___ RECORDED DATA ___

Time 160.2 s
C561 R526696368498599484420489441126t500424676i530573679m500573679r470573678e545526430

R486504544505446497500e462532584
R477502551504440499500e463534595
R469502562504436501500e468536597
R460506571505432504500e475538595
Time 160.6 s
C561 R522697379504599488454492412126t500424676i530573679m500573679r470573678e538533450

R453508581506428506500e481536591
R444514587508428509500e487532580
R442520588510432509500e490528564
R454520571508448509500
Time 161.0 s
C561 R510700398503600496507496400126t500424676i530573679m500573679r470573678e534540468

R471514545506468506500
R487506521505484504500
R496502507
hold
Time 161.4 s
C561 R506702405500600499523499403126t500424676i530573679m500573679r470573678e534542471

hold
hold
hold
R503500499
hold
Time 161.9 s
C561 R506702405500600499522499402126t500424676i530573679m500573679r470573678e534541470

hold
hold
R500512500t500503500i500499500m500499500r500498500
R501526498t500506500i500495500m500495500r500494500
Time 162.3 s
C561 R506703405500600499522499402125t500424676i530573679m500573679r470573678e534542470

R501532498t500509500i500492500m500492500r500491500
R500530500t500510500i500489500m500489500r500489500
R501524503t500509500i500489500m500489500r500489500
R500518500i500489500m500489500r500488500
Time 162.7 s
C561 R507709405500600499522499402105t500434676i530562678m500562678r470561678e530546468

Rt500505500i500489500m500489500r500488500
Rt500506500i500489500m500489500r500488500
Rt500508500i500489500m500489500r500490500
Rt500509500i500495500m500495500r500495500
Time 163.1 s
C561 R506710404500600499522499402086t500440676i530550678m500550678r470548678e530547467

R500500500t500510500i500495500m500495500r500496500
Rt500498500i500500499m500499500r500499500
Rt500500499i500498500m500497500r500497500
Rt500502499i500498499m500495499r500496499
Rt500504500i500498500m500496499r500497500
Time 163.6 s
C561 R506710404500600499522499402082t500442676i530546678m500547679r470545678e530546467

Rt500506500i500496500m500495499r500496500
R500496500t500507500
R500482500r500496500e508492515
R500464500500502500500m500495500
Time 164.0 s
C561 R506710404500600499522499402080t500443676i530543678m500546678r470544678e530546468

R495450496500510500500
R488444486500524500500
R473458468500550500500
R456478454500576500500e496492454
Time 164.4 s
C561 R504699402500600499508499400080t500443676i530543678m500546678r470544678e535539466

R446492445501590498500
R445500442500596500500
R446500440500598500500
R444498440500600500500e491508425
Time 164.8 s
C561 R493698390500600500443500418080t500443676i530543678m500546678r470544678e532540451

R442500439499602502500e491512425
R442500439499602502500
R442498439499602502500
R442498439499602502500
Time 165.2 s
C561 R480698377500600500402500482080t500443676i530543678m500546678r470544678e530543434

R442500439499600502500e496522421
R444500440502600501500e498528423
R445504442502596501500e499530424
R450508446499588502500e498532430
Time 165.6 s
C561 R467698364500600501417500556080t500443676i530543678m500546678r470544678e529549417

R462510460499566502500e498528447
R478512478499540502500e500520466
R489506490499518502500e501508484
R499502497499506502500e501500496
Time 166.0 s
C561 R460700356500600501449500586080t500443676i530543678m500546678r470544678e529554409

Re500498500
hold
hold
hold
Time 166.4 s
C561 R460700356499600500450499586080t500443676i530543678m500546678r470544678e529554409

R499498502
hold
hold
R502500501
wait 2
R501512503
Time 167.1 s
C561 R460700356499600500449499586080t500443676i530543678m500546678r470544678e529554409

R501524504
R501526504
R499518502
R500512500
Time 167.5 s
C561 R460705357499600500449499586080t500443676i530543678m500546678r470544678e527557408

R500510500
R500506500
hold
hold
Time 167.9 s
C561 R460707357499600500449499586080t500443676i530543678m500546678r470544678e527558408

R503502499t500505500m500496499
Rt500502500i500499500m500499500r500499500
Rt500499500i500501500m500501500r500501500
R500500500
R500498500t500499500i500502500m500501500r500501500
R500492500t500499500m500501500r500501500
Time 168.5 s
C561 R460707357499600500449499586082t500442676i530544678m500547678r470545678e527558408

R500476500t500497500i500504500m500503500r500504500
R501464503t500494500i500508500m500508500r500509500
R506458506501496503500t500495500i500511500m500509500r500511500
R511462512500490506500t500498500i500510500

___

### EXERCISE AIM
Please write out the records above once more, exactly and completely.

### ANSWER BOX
Time 160.2 s
C561 R526696368498599484420489441126t500424676i530573679m500573679r470573678e545526430

R486504544505446497500e462532584
R477502551504440499500e463534595
R469502562504436501500e468536597
R460506571505432504500e475538595
Time 160.6 s
C561 R522697379504599488454492412126t500424676i530573679m500573679r470573678e538533450

R453508581506428506500e481536591
R444514587508428509500e487532580
R442520588510432509500e490528564
R454520571508448509500
Time 161.0 s
C561 R510700398503600496507496400126t500424676i530573679m500573679r470573678e534540468

R471514545506468506500
R487506521505484504500
R496502507
hold
Time 161.4 s
C561 R506702405500600499523499403126t500424676i530573679m500573679r470573678e534542471

hold
hold
hold
R503500499
hold
Time 161.9 s
C561 R506702405500600499522499402126t500424676i530573679m500573679r470573678e534541470

hold
hold
R500512500t500503500i500499500m500499500r500498500
R501526498t500506500i500495500m500495500r500494500
Time 162.3 s
C561 R506703405500600499522499402125t500424676i530573679m500573679r470573678e534542470

R501532498t500509500i500492500m500492500r500491500
R500530500t500510500i500489500m500489500r500489500
R501524503t500509500i500489500m500489500r500489500
R500518500i500489500m500489500r500488500
Time 162.7 s
C561 R507709405500600499522499402105t500434676i530562678m500562678r470561678e530546468

Rt500505500i500489500m500489500r500488500
Rt500506500i500489500m500489500r500488500
Rt500508500i500489500m500489500r500490500
Rt500509500i500495500m500495500r500495500
Time 163.1 s
C561 R506710404500600499522499402086t500440676i530550678m500550678r470548678e530547467

R500500500t500510500i500495500m500495500r500496500
Rt500498500i500500499m500499500r500499500
Rt500500499i500498500m500497500r500497500
Rt500502499i500498499m500495499r500496499
Rt500504500i500498500m500496499r500497500
Time 163.6 s
C561 R506710404500600499522499402082t500442676i530546678m500547679r470545678e530546467

Rt500506500i500496500m500495499r500496500
R500496500t500507500
R500482500r500496500e508492515
R500464500500502500500m500495500
Time 164.0 s
C561 R506710404500600499522499402080t500443676i530543678m500546678r470544678e530546468

R495450496500510500500
R488444486500524500500
R473458468500550500500
R456478454500576500500e496492454
Time 164.4 s
C561 R504699402500600499508499400080t500443676i530543678m500546678r470544678e535539466

R446492445501590498500
R445500442500596500500
R446500440500598500500
R444498440500600500500e491508425
Time 164.8 s
C561 R493698390500600500443500418080t500443676i530543678m500546678r470544678e532540451

R442500439499602502500e491512425
R442500439499602502500
R442498439499602502500
R442498439499602502500
Time 165.2 s
C561 R480698377500600500402500482080t500443676i530543678m500546678r470544678e530543434

R442500439499600502500e496522421
R444500440502600501500e498528423
R445504442502596501500e499530424
R450508446499588502500e498532430
Time 165.6 s
C561 R467698364500600501417500556080t500443676i530543678m500546678r470544678e529549417

R462510460499566502500e498528447
R478512478499540502500e500520466
R489506490499518502500e501508484
R499502497499506502500e501500496
Time 166.0 s
C561 R460700356500600501449500586080t500443676i530543678m500546678r470544678e529554409

Re500498500
hold
hold
hold
Time 166.4 s
C561 R460700356499600500450499586080t500443676i530543678m500546678r470544678e529554409

R499498502
hold
hold
R502500501
wait 2
R501512503
Time 167.1 s
C561 R460700356499600500449499586080t500443676i530543678m500546678r470544678e529554409

R501524504
R501526504
R499518502
R500512500
Time 167.5 s
C561 R460705357499600500449499586080t500443676i530543678m500546678r470544678e527557408

R500510500
R500506500
hold
hold
Time 167.9 s
C561 R460707357499600500449499586080t500443676i530543678m500546678r470544678e527558408

R503502499t500505500m500496499
Rt500502500i500499500m500499500r500499500
Rt500499500i500501500m500501500r500501500
R500500500
R500498500t500499500i500502500m500501500r500501500
R500492500t500499500m500501500r500501500
Time 168.5 s
C561 R460707357499600500449499586082t500442676i530544678m500547678r470545678e527558408

R500476500t500497500i500504500m500503500r500504500
R501464503t500494500i500508500m500508500r500509500
R506458506501496503500t500495500i500511500m500509500r500511500
R511462512500490506500t500498500i500510500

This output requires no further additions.